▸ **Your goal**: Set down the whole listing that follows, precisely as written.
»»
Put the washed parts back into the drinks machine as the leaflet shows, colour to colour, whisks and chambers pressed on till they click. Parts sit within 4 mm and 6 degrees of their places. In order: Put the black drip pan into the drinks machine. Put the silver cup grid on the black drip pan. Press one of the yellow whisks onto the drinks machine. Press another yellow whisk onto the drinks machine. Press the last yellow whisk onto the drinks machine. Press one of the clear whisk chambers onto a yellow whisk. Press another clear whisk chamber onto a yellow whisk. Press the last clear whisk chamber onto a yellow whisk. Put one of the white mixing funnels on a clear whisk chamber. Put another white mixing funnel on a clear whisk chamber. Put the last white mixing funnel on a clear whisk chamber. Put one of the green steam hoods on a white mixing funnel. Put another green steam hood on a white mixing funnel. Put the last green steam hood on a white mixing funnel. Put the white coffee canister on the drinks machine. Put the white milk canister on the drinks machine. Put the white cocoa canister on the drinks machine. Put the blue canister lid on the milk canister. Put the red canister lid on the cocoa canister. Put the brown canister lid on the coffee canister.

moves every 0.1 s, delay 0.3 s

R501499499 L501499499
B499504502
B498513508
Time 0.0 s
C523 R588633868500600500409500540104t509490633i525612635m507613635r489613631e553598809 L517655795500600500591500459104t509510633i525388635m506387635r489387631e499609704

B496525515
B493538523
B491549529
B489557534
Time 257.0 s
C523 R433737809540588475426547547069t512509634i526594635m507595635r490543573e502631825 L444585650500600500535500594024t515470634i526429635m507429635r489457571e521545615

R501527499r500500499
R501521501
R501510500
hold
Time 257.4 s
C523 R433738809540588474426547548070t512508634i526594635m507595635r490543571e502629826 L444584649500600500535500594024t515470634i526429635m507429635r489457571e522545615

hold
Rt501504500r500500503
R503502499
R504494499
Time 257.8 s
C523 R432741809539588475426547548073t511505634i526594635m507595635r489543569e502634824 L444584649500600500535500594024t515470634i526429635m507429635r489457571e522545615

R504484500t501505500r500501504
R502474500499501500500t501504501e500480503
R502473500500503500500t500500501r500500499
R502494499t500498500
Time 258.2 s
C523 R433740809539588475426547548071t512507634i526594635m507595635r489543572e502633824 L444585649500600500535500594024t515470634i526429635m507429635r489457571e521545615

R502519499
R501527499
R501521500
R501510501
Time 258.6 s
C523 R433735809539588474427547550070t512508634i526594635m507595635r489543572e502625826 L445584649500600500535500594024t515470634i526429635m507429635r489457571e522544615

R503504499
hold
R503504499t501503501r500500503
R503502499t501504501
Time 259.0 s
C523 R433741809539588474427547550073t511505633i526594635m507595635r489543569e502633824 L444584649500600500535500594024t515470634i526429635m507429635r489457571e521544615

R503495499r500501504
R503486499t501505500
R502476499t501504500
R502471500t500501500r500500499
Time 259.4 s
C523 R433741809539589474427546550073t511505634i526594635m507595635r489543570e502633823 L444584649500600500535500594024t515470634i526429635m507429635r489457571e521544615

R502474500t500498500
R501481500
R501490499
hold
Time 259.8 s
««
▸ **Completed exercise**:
Put the washed parts back into the drinks machine as the leaflet shows, colour to colour, whisks and chambers pressed on till they click. Parts sit within 4 mm and 6 degrees of their places. In order: Put the black drip pan into the drinks machine. Put the silver cup grid on the black drip pan. Press one of the yellow whisks onto the drinks machine. Press another yellow whisk onto the drinks machine. Press the last yellow whisk onto the drinks machine. Press one of the clear whisk chambers onto a yellow whisk. Press another clear whisk chamber onto a yellow whisk. Press the last clear whisk chamber onto a yellow whisk. Put one of the white mixing funnels on a clear whisk chamber. Put another white mixing funnel on a clear whisk chamber. Put the last white mixing funnel on a clear whisk chamber. Put one of the green steam hoods on a white mixing funnel. Put another green steam hood on a white mixing funnel. Put the last green steam hood on a white mixing funnel. Put the white coffee canister on the drinks machine. Put the white milk canister on the drinks machine. Put the white cocoa canister on the drinks machine. Put the blue canister lid on the milk canister. Put the red canister lid on the cocoa canister. Put the brown canister lid on the coffee canister.

moves every 0.1 s, delay 0.3 s

R501499499 L501499499
B499504502
B498513508
Time 0.0 s
C523 R588633868500600500409500540104t509490633i525612635m507613635r489613631e553598809 L517655795500600500591500459104t509510633i525388635m506387635r489387631e499609704

B496525515
B493538523
B491549529
B489557534
Time 257.0 s
C523 R433737809540588475426547547069t512509634i526594635m507595635r490543573e502631825 L444585650500600500535500594024t515470634i526429635m507429635r489457571e521545615

R501527499r500500499
R501521501
R501510500
hold
Time 257.4 s
C523 R433738809540588474426547548070t512508634i526594635m507595635r490543571e502629826 L444584649500600500535500594024t515470634i526429635m507429635r489457571e522545615

hold
Rt501504500r500500503
R503502499
R504494499
Time 257.8 s
C523 R432741809539588475426547548073t511505634i526594635m507595635r489543569e502634824 L444584649500600500535500594024t515470634i526429635m507429635r489457571e522545615

R504484500t501505500r500501504
R502474500499501500500t501504501e500480503
R502473500500503500500t500500501r500500499
R502494499t500498500
Time 258.2 s
C523 R433740809539588475426547548071t512507634i526594635m507595635r489543572e502633824 L444585649500600500535500594024t515470634i526429635m507429635r489457571e521545615

R502519499
R501527499
R501521500
R501510501
Time 258.6 s
C523 R433735809539588474427547550070t512508634i526594635m507595635r489543572e502625826 L445584649500600500535500594024t515470634i526429635m507429635r489457571e522544615

R503504499
hold
R503504499t501503501r500500503
R503502499t501504501
Time 259.0 s
C523 R433741809539588474427547550073t511505633i526594635m507595635r489543569e502633824 L444584649500600500535500594024t515470634i526429635m507429635r489457571e521544615

R503495499r500501504
R503486499t501505500
R502476499t501504500
R502471500t500501500r500500499
Time 259.4 s
C523 R433741809539589474427546550073t511505634i526594635m507595635r489543570e502633823 L444584649500600500535500594024t515470634i526429635m507429635r489457571e521544615

R502474500t500498500
R501481500
R501490499
hold
Time 259.8 s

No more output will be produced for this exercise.